IMHO, this is far easier to understand and simpler than trilateration given below. However, both techniques give correct answers in my testing.
ORIGINAL ANSWER
Consider the intersection of two spheres. To visualize it, consider the 3D line segment N connecting the two centers of the spheres. Consider this cross section
(source: googlepages.com)
where the red-line is the cross section of the plane with normal N. By symmetry, you can rotate this cross-section from any angle, and the red line segments length can not change. This means that the resulting curve of the intersection of two spheres is a circle, and must lie in a plane with normal N.
That being said, lets get onto finding the intersection. First, we want to describe the resulting circle of the intersection of two spheres. You can not do this with 1 equation, a circle in 3D is essentially a curve in 3D and you cannot describe curves in 3D by 1 eq.
Consider the picture
(source: googlepages.com)
let P be the point of intersection of the blue and red line. Let h be the length of the line segment along the red line from point P upwards. Let the distance between the two centers be denoted by d. Let x be the distance from the small circle center to P. Then we must have
x^2 +h^2 = r1^2
(d-x)^2 +h^2 = r2^2
==> h = sqrt(r1^2 - 1/d^2*(r1^2-r2^2+d^2)^2)
i.e. you can solve for h, which is the radius of the circle of intersection. You can find the center point C of the circle from x, along the line N that joins the 2 circle centers.
Then you can fully describe the circle as (X,C,U,V are all vector)
X = C + (h * cos t) U + (h * sin t) V for t in [0,2*PI)
where U and V are perpendicular vectors that lie in a plane with normal N.

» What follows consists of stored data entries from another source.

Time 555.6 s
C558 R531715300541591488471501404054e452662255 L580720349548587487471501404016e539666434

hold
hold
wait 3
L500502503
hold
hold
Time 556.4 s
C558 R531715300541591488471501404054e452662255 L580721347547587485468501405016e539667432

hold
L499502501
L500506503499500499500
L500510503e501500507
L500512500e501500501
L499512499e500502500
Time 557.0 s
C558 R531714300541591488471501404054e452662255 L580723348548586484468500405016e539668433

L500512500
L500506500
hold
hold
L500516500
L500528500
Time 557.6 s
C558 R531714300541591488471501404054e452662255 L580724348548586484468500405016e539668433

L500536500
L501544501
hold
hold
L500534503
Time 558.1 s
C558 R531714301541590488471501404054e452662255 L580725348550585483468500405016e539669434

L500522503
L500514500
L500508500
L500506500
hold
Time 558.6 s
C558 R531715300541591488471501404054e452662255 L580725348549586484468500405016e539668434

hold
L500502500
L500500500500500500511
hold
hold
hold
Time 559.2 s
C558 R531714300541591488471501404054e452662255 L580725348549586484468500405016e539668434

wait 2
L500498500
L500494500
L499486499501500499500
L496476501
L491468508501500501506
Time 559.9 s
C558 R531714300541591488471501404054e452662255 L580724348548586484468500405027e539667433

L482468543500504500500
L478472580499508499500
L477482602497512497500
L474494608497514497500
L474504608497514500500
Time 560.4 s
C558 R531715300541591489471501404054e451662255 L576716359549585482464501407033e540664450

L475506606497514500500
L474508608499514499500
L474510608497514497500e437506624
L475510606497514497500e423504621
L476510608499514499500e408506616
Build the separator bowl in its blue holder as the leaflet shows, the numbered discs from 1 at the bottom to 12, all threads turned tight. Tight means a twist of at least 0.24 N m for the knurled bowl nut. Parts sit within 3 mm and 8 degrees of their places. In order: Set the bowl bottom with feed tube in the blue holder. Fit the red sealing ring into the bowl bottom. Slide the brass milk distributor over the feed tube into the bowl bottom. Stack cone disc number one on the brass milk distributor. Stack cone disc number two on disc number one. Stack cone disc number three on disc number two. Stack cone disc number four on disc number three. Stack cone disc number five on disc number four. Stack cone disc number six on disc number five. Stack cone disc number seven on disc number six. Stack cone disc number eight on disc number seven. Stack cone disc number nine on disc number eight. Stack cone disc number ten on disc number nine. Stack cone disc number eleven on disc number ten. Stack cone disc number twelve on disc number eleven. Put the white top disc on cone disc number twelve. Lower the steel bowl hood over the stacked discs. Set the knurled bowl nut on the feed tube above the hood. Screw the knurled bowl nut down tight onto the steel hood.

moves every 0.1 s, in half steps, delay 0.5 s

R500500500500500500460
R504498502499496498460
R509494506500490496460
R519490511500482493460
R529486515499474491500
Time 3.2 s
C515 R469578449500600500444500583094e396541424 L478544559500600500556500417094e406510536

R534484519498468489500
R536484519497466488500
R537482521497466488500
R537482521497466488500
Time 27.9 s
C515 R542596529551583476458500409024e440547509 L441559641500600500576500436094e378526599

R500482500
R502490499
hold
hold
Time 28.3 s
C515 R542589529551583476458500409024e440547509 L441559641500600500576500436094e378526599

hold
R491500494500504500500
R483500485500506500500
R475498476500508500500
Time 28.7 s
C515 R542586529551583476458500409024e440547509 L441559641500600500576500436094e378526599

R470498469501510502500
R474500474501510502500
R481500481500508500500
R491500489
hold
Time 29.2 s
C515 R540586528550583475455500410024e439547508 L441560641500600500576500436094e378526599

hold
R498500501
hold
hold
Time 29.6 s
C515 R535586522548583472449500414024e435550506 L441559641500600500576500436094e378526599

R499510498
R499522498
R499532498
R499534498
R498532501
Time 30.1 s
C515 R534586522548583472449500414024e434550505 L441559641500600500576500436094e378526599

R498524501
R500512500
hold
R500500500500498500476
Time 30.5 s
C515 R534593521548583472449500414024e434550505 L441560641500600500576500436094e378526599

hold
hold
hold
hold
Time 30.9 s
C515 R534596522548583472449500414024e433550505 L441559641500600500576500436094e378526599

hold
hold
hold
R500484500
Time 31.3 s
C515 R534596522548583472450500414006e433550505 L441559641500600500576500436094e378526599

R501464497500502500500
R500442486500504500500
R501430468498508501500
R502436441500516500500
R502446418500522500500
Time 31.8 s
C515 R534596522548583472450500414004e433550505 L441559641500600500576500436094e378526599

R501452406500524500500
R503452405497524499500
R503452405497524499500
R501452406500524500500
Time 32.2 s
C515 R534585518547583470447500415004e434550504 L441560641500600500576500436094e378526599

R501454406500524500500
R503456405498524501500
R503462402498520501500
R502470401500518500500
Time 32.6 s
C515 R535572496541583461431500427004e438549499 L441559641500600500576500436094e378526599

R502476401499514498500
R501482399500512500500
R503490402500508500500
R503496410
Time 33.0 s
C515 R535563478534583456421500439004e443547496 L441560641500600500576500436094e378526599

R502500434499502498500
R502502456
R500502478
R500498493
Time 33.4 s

The last part is the easiest. It remains only to find the intersection of this circle with the final sphere. This is simply a plug and chug of the equations (plug in for x,y,z in the last equation the parametric forms of x,y,z for the circle in terms of t and solve for t.)
edit ---
The equation that you will get is actually quite ugly, you will have a whole bunch of sine's and cosine's equal to something. To solve this you can do it 2 ways:
write the cosine's and sine's in terms of exponentials using the equality
e^(it) = cos t + i sin t
then group all the e^(it) terms and you should get a quadratic equations of e^(it)'s
that you can solve for using the quadratic formula, then solve for t. This will give you the exact solution. This method will actually tell you exactly if a solution exists, two exist or one exist depending on how many of the points from the quadratic method are real.
use newton's method to solve for t, this method is not exact but its computationally much easier to understand, and it will work very well for this case.
Basically you need to do this in 3 steps. Let's say you've got three spheres, S1, S2, and S3.
C12 is the circle created by the intersection of S1 and S2.
C23 is the circle created by the intersection of S2 and S3.
P1, P2, are the intersection points of C12 and C13.
The only really hard part in here is the sphere intersection, and thankfully Mathworld has that solved pretty well. In fact, Mathworld also has the solution to the circle intersections.
From this information you should be able to create an algorithm.
after searching the web this is one of the first hits, so i am posting the most clean and easy solution i found after some hours of research here: Trilateration
This wiki site contains a full description of a fast and easy to understand vector approach, so one can code it with little effort.
Here is another interpretation of the picture which Eric posted above:
Let H be the plane spanned by the centers of the three spheres. Let C1,C2,C3 be the intersections of the spheres with H, then C1,C2,C3 are circles. Let Lij be the line connecting the two intersection points of Ci and Cj, then the three lines L12,L23,L13 intersect at one point P. Let M be the line orthogonal to H through P, then your two points of intersection lie on the line M; hence you just need to intersect M with either of the spheres.